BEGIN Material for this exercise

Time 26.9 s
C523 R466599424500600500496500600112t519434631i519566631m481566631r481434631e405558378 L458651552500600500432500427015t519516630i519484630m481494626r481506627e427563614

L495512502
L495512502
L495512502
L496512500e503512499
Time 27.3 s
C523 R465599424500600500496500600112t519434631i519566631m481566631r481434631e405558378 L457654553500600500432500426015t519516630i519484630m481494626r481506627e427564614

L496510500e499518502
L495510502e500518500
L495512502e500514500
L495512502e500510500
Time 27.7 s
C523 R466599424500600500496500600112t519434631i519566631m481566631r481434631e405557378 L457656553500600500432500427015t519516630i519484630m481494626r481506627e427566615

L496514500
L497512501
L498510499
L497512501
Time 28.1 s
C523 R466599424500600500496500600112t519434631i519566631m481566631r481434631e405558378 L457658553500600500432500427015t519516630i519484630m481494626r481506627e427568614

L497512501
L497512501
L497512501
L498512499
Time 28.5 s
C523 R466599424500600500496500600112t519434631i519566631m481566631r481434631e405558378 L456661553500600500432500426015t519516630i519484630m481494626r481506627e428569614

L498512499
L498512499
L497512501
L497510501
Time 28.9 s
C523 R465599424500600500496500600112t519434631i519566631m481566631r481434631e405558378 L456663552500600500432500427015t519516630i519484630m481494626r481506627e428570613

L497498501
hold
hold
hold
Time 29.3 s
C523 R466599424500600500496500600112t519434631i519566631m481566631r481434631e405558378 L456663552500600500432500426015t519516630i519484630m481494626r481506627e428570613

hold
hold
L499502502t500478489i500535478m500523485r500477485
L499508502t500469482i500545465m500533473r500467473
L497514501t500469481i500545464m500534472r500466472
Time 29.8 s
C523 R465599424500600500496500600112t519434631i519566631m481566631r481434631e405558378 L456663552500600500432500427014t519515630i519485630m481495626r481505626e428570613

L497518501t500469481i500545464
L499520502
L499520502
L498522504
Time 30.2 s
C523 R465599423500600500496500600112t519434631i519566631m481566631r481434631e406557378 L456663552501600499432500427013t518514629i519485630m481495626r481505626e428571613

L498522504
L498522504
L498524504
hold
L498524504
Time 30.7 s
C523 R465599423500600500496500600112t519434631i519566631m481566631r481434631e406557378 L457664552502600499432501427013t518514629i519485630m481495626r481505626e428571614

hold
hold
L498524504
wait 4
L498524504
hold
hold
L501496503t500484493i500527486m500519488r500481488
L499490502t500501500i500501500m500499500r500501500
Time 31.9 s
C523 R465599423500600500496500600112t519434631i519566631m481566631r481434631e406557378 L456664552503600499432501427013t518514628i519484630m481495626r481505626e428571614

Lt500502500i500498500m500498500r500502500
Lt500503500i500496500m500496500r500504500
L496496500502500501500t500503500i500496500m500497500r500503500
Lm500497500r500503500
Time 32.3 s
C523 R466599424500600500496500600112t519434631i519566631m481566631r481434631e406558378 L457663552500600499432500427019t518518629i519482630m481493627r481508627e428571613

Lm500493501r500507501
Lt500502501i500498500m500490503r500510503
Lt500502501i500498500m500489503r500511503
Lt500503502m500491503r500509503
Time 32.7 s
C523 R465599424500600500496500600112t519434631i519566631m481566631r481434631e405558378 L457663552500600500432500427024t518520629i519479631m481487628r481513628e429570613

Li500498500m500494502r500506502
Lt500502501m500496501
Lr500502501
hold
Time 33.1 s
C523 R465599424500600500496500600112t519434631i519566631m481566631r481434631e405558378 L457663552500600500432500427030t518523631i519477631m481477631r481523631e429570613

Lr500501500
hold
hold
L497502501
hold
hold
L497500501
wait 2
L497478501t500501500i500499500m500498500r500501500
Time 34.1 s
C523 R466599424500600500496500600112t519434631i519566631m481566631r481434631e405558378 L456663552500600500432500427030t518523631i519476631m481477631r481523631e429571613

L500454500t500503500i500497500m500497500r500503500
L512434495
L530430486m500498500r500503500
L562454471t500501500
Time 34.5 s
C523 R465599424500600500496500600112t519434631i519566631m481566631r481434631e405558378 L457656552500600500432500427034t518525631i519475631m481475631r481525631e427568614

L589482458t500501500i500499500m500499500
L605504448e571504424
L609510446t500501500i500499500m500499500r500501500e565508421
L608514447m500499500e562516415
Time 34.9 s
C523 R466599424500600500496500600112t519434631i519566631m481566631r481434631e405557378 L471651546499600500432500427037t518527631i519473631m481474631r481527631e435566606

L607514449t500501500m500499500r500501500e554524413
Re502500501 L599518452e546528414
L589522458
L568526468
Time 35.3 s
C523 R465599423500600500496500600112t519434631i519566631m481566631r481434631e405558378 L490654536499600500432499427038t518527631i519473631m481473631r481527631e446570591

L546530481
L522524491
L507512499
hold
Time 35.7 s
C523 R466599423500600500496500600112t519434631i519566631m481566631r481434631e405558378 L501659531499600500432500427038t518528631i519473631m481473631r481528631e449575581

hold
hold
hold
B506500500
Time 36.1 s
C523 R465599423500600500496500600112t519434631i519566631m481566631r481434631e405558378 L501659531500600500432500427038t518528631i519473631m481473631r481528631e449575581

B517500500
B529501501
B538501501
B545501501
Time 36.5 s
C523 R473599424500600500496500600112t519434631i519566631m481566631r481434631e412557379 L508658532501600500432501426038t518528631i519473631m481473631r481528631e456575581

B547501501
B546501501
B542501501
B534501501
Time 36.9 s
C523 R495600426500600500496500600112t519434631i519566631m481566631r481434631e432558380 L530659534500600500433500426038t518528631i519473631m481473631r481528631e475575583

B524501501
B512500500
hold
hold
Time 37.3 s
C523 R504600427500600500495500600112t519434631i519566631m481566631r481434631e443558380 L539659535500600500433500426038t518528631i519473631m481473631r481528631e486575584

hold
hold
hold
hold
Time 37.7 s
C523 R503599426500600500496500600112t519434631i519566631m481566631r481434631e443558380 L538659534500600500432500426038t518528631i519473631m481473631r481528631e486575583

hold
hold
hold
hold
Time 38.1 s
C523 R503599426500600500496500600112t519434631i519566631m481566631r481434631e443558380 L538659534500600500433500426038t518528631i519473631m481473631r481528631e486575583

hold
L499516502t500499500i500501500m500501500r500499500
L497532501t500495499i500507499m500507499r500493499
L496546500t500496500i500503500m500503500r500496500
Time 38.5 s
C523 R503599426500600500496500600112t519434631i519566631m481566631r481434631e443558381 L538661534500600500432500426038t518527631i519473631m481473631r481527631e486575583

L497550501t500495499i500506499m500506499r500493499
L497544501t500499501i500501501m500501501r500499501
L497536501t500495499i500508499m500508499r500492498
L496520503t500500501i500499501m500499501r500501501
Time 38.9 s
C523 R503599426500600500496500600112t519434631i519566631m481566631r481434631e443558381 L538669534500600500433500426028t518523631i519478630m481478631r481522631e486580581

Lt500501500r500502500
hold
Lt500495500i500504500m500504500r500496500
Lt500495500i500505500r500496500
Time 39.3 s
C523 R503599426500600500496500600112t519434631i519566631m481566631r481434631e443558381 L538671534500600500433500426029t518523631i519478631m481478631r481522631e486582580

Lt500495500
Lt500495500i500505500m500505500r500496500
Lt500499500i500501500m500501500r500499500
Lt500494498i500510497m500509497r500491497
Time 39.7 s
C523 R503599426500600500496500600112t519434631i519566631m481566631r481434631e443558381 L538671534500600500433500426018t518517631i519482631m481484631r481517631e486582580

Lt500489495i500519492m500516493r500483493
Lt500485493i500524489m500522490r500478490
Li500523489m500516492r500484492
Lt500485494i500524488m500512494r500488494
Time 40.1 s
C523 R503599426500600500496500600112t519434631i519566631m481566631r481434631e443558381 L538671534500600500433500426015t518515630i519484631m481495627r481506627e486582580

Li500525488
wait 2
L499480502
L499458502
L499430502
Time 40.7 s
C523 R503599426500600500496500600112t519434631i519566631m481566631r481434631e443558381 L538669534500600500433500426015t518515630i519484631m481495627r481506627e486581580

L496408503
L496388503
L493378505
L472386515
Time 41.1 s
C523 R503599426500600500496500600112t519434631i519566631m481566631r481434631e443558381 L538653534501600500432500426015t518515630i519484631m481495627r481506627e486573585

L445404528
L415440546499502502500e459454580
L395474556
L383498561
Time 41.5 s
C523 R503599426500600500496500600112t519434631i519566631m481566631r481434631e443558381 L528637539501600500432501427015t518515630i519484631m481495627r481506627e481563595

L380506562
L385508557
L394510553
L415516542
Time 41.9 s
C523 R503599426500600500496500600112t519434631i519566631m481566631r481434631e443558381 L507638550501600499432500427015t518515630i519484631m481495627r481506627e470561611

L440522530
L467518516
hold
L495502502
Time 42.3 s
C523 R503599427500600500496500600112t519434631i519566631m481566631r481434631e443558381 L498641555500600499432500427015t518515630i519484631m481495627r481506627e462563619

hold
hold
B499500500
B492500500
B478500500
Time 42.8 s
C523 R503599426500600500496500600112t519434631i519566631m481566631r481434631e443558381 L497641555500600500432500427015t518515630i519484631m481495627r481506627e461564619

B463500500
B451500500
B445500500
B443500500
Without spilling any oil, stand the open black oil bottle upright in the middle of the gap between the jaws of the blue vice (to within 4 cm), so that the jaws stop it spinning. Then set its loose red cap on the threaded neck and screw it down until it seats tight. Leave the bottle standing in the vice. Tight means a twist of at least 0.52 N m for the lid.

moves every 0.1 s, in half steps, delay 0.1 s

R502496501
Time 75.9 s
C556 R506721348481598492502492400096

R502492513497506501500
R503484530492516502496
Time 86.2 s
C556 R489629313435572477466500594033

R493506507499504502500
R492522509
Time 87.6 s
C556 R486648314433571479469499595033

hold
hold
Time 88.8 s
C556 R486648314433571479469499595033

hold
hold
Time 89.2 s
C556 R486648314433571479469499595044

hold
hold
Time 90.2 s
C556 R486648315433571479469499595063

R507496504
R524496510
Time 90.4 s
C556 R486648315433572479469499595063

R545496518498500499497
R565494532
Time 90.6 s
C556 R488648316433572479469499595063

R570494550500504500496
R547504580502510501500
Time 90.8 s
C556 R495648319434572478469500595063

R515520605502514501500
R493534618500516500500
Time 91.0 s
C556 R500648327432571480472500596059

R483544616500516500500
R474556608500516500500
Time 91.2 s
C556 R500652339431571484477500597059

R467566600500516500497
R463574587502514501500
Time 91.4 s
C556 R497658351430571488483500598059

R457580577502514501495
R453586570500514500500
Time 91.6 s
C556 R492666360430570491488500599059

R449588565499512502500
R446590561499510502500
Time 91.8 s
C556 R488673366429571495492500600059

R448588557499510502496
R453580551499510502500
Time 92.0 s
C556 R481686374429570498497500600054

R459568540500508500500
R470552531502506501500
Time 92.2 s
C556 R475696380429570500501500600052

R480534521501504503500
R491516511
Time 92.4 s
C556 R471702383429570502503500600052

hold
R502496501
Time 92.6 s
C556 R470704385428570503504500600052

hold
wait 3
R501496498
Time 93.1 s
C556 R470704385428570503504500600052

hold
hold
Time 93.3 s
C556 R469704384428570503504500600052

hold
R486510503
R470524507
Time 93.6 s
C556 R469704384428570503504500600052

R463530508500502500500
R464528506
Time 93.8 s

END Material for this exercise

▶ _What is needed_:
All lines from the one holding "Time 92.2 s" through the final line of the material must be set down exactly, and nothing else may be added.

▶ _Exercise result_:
Time 92.2 s
C556 R475696380429570500501500600052

R480534521501504503500
R491516511
Time 92.4 s
C556 R471702383429570502503500600052

hold
R502496501
Time 92.6 s
C556 R470704385428570503504500600052

hold
wait 3
R501496498
Time 93.1 s
C556 R470704385428570503504500600052

hold
hold
Time 93.3 s
C556 R469704384428570503504500600052

hold
R486510503
R470524507
Time 93.6 s
C556 R469704384428570503504500600052

R463530508500502500500
R464528506
Time 93.8 s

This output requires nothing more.